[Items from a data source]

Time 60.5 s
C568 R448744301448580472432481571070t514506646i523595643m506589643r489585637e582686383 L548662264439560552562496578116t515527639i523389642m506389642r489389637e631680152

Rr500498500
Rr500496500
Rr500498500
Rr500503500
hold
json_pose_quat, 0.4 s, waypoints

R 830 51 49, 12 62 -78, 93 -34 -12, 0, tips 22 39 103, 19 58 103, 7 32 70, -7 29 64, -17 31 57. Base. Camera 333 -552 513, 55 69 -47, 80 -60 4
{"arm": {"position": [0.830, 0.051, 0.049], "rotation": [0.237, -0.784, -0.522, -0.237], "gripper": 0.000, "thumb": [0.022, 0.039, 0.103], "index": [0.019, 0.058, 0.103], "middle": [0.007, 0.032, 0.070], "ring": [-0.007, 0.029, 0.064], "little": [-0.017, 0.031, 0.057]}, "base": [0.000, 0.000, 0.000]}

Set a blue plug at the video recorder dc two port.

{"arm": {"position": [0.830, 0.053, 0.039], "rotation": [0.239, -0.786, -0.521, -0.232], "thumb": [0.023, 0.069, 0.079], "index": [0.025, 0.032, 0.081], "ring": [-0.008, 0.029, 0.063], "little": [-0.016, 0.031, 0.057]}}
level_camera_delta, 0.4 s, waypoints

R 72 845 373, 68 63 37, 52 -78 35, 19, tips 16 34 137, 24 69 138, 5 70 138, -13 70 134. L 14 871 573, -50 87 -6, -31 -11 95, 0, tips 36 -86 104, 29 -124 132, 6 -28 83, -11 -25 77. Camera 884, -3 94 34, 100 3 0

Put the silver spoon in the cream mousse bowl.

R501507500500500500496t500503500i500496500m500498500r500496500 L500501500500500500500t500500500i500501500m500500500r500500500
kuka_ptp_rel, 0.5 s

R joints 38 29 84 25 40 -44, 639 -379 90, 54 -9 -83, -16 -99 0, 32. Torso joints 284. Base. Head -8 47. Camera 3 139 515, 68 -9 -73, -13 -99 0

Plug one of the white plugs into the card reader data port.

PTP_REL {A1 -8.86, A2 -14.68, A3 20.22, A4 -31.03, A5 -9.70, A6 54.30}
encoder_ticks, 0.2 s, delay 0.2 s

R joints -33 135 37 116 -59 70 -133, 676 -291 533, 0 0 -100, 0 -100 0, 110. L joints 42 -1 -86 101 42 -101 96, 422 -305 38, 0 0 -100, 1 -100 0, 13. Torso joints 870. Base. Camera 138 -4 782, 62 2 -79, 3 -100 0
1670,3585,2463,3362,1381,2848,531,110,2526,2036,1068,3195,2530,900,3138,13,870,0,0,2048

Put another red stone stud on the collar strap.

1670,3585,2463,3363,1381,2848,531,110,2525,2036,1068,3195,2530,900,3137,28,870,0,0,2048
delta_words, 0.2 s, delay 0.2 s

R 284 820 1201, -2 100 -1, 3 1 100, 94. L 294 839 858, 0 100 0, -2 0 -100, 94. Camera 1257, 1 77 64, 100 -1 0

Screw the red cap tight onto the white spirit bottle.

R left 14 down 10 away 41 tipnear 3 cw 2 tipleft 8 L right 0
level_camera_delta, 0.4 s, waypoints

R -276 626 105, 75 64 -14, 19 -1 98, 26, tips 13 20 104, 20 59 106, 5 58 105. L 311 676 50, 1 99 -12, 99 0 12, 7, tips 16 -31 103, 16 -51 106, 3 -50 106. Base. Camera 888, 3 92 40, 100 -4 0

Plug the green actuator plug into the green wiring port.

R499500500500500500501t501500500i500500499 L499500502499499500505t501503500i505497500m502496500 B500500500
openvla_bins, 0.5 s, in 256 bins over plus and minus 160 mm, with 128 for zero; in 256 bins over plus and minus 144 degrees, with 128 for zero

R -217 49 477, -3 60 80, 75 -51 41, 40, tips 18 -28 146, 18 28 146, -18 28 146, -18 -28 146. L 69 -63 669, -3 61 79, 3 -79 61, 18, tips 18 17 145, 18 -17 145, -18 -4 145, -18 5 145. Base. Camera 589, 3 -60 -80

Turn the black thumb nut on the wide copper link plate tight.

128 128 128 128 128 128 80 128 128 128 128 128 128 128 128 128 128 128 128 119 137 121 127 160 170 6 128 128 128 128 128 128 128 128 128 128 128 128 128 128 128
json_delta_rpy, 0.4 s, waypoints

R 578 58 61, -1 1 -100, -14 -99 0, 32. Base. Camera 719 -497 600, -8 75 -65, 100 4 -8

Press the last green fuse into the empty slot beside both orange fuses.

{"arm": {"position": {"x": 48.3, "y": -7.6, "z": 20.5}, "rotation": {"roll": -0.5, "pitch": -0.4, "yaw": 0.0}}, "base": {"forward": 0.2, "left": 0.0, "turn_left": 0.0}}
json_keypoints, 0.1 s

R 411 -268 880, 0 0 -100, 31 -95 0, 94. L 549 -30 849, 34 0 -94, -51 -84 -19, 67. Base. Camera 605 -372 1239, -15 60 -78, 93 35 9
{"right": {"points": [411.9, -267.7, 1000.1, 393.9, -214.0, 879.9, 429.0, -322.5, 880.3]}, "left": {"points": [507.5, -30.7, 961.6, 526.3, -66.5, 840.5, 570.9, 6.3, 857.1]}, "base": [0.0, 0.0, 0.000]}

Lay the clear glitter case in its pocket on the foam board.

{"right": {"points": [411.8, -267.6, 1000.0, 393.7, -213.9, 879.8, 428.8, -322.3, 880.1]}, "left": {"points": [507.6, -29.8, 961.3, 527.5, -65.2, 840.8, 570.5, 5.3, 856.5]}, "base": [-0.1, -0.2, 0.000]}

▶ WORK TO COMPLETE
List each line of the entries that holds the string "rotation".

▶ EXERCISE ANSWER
{"arm": {"position": [0.830, 0.051, 0.049], "rotation": [0.237, -0.784, -0.522, -0.237], "gripper": 0.000, "thumb": [0.022, 0.039, 0.103], "index": [0.019, 0.058, 0.103], "middle": [0.007, 0.032, 0.070], "ring": [-0.007, 0.029, 0.064], "little": [-0.017, 0.031, 0.057]}, "base": [0.000, 0.000, 0.000]}
{"arm": {"position": [0.830, 0.053, 0.039], "rotation": [0.239, -0.786, -0.521, -0.232], "thumb": [0.023, 0.069, 0.079], "index": [0.025, 0.032, 0.081], "ring": [-0.008, 0.029, 0.063], "little": [-0.016, 0.031, 0.057]}}
{"arm": {"position": {"x": 48.3, "y": -7.6, "z": 20.5}, "rotation": {"roll": -0.5, "pitch": -0.4, "yaw": 0.0}}, "base": {"forward": 0.2, "left": 0.0, "turn_left": 0.0}}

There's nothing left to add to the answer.